Where the U.S. did sign on, however, was with the Hague Convention IV of
1907, Article 23(e) of which Annex states:

     "…it is especially forbidden -

             To employ arms, projectiles, or material{sic} calculated to
cause unnecessary suffering;"

M118LR In observance of this, for many years U.S. Military snipers went
afield with M118 ammo, a 7.62 X 51mm 173-grain solid-tipped boat tail
round manufactured to much closer tolerances than M80 "ball."

JAG Insignia This practice began to change subsequent to a 23 September
1985 opinion issued by the Judge Advocate General2, authored3 by W. Hays
Parks4, Chief of the JAG's International Law Branch, for the signature
of Major General Hugh R. Overholt, which stated:

     "…expanding point ammunition is legally permissible in
counterterrorist operations not involving the engagement of the armed
forces of another State."

On 12 October 1990, another Memorandum of Law from Parks at the request
of the Commander of the United States Special Operations Command
(USSOCOM) and coordinated with the Department of State, Army General
Counsel, as well as the Offices of the Judge Advocates General of the
Navy and Air Force, concluded that:

     "The purpose of the 7.62mm "open-tip" MatchKing bullet is to
provide maximum accuracy at very long range. … Bullet fragmentation is
not a design characteristic, however, nor a purpose for use of the
MatchKing by United States Army snipers. Wounds caused by MatchKing
ammunition are similar to those caused by a fully jacketed military ball
bullet, which is legal under the law of war, when compared at the same
ranges and under the same conditions. (The Sierra #2200 BTHP) not only
meets, but exceeds, the law of war obligations of the United States for
use in combat."

Whether it is the overall excellence of the Sierra MatchKing, or its
virtual endorsement within the upper echelons of the military, the #2200
boat tail hollow point was the round of preference for snipers and .30
caliber High Power competitors alike. Aside from Federal, Remington and
Samson (IMI) both load it in their commercially available "match"
rounds, while Winchester uses it in their Ranger line of law enforcement
ammunition.

In 1993, another Parks-authored opinion cleared the way for the U.S.
Special Operations Command to procure a Winchester 230-grain JHP ("Black
Talon," yet!) for issue with its H&K-manufactured Mk 23 Mod 0 pistol.

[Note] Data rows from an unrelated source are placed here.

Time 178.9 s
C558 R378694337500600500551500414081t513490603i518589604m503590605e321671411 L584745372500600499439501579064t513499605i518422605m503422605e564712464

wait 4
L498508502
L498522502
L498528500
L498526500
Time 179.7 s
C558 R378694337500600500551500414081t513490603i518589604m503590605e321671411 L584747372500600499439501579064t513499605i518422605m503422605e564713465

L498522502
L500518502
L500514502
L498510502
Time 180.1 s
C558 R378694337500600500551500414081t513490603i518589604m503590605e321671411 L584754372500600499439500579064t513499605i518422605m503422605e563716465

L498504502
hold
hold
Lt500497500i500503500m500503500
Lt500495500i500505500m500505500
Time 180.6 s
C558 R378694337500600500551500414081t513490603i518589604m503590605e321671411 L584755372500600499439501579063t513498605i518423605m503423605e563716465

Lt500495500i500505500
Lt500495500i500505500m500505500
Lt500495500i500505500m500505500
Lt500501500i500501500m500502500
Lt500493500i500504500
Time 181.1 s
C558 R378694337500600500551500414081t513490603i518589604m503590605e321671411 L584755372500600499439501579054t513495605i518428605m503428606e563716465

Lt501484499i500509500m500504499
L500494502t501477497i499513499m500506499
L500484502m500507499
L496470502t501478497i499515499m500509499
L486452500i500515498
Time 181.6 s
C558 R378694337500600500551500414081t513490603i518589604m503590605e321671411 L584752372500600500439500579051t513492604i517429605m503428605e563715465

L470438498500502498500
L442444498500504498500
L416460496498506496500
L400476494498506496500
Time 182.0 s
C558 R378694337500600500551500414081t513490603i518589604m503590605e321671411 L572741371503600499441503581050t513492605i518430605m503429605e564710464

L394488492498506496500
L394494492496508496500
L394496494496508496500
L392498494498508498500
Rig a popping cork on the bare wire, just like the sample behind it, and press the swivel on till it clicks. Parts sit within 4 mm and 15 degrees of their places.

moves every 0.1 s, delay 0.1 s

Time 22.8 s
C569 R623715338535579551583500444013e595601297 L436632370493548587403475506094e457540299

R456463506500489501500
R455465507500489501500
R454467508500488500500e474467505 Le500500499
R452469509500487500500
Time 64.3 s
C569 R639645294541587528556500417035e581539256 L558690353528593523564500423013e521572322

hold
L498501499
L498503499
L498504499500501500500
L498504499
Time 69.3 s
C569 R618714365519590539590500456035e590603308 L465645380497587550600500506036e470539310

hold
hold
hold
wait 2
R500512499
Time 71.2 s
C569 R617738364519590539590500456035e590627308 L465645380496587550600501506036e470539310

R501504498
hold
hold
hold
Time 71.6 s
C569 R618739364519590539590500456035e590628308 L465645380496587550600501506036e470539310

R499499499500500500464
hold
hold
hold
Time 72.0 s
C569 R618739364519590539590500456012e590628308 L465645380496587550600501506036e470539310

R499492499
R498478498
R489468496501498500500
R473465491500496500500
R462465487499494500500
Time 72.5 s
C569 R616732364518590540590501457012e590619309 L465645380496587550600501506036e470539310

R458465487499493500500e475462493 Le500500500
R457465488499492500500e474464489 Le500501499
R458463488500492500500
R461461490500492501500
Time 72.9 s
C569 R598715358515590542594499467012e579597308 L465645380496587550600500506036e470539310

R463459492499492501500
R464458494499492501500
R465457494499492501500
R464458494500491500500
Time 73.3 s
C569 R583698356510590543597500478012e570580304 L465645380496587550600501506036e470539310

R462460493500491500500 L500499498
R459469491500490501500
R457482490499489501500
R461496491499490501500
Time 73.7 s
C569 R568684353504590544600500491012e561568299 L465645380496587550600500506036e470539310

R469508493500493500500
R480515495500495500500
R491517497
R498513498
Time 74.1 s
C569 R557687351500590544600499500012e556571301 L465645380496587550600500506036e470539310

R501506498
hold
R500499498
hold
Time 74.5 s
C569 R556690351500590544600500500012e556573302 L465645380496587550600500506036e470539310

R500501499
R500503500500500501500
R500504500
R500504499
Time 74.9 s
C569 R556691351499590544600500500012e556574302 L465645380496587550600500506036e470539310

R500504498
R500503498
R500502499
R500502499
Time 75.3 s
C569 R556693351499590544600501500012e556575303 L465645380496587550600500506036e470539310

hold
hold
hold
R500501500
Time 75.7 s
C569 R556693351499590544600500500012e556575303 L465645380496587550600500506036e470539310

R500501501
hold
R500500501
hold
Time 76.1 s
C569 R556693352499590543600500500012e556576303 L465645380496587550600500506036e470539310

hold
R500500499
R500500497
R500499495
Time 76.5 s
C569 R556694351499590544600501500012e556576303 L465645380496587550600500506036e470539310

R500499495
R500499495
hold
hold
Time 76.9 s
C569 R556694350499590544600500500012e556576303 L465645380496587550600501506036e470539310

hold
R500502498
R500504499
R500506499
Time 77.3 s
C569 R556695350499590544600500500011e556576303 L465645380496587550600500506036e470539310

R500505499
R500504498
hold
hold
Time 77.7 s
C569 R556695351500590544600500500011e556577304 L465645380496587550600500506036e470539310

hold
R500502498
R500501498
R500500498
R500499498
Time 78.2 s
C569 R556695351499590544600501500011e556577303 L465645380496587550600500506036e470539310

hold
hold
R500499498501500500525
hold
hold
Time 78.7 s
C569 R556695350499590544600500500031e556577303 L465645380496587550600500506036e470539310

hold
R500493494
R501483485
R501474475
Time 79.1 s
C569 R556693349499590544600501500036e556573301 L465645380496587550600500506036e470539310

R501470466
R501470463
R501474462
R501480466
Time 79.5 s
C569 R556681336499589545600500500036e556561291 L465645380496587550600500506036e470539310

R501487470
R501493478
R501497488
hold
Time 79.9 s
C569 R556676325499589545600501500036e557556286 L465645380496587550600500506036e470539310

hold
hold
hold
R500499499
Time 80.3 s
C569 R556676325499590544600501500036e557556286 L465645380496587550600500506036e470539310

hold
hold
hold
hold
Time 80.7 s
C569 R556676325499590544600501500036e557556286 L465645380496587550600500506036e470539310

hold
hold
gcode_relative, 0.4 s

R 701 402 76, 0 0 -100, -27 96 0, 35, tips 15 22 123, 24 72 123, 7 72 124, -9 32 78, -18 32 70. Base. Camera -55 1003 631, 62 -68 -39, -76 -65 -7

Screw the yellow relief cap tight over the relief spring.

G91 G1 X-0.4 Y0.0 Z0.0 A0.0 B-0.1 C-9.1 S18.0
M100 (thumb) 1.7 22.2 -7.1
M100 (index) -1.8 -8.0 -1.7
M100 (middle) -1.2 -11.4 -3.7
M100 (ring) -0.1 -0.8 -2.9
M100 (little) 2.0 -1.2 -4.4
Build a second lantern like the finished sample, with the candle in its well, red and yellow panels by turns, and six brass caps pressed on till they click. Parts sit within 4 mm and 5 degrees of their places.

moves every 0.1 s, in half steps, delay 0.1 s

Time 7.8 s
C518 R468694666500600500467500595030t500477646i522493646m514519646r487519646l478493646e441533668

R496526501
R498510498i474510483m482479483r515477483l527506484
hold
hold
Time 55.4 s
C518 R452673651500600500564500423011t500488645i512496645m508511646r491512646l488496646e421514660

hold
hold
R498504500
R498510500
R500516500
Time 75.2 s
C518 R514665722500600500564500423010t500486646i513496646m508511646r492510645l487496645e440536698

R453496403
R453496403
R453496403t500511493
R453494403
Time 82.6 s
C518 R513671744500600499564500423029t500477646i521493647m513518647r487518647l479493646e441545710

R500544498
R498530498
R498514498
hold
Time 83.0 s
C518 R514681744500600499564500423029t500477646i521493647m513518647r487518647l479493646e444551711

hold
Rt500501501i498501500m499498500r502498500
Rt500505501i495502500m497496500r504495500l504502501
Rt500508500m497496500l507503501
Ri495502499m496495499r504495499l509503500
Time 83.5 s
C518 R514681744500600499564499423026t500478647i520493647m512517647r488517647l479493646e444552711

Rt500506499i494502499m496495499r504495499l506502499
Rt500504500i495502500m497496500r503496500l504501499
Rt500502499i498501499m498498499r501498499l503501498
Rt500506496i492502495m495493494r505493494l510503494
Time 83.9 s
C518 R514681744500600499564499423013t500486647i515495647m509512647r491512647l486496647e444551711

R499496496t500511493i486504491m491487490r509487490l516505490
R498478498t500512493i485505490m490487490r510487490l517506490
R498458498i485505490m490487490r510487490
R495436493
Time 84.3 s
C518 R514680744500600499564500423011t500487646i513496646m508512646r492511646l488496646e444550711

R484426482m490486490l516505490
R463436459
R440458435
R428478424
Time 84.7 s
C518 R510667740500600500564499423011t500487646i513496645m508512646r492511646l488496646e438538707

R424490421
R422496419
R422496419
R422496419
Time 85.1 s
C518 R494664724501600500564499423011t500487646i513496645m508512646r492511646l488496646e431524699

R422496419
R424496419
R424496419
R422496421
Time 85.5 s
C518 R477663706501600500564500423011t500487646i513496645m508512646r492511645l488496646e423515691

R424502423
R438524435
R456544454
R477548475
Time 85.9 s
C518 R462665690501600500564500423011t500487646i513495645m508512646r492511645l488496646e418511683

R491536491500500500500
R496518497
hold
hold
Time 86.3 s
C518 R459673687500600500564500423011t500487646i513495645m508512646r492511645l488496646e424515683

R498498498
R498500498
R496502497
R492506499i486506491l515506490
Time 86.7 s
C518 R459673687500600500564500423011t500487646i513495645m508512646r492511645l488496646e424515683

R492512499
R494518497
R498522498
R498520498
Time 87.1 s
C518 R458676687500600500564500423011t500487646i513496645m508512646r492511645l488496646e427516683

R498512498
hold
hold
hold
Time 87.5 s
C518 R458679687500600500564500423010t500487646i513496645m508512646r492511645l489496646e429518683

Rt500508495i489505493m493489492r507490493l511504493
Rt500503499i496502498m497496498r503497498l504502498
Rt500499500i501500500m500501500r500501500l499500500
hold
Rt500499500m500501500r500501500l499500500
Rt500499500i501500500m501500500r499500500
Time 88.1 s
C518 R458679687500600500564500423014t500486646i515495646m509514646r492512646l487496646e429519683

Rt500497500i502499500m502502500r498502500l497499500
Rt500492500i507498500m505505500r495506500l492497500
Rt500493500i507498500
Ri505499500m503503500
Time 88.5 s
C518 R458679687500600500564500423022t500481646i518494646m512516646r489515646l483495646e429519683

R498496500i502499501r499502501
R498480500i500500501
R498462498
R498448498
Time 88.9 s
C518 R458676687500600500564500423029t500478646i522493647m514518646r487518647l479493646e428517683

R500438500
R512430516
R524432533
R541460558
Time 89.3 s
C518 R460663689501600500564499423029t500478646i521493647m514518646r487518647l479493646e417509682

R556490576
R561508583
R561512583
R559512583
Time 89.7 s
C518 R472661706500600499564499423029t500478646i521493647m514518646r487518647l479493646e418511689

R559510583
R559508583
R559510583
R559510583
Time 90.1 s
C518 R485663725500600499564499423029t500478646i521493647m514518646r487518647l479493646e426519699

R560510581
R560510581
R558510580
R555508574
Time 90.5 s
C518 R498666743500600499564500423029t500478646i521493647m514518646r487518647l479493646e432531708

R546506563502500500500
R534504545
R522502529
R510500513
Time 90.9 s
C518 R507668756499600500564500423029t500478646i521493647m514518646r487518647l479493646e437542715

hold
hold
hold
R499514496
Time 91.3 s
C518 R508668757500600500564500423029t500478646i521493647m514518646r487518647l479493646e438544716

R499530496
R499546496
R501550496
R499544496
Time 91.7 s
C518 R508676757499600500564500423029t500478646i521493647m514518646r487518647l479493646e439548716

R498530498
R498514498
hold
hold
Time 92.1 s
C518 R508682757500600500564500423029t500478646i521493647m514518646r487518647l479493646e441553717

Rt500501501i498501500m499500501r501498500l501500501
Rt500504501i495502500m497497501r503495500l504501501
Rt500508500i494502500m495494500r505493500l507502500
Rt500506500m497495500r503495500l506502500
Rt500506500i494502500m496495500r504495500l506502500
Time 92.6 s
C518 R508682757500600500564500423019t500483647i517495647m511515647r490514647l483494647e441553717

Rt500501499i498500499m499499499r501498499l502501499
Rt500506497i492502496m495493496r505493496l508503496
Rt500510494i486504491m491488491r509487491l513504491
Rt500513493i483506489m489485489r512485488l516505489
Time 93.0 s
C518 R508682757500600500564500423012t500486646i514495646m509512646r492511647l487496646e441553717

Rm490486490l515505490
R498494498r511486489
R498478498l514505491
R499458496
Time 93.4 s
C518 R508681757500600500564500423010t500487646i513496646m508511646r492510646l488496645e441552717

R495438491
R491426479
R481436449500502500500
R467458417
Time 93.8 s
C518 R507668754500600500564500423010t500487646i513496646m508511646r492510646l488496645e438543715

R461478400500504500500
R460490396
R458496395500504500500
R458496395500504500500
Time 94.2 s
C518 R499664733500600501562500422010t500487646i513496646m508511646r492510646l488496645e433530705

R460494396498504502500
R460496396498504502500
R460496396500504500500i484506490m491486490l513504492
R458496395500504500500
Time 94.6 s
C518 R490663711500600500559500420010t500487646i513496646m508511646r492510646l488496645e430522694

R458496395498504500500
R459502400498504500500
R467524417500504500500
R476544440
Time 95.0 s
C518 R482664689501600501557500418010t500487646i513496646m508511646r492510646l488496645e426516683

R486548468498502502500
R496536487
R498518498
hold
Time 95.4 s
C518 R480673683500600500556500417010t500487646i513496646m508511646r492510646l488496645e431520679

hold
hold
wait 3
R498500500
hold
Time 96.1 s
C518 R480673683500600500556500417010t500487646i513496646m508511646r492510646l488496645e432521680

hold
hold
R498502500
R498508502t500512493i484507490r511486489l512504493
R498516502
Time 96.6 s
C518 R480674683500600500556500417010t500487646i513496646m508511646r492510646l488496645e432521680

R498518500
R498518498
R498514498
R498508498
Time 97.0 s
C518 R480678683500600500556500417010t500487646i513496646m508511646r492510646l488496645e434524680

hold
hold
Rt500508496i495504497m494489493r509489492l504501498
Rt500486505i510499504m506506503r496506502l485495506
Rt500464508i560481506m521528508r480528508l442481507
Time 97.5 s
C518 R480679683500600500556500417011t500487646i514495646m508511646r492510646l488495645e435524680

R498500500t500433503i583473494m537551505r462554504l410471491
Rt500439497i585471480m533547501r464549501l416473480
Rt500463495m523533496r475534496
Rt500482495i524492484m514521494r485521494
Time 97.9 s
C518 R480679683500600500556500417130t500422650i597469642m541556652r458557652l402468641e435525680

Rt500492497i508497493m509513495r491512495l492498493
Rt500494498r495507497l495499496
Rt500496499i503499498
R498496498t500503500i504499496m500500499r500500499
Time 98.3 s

Now, when the fat guy with the greasy beard who always seems to be
leaning on the end of the counter at the local gun store, starts
blathering about the Geneva Convention banning hollow point bullets, you
can educate him with the right information.

     "I believe you mean the Hague Peace Conferences of 1899 and 1907…."

…you can suggest, and then nail him beneath the bill of his CAT Diesel
cap with the JAG's recent opinions that 168-grain (and 175-grain) BTHPs
and 230-grain SXTs are in… and the Hague accords are o-u-t!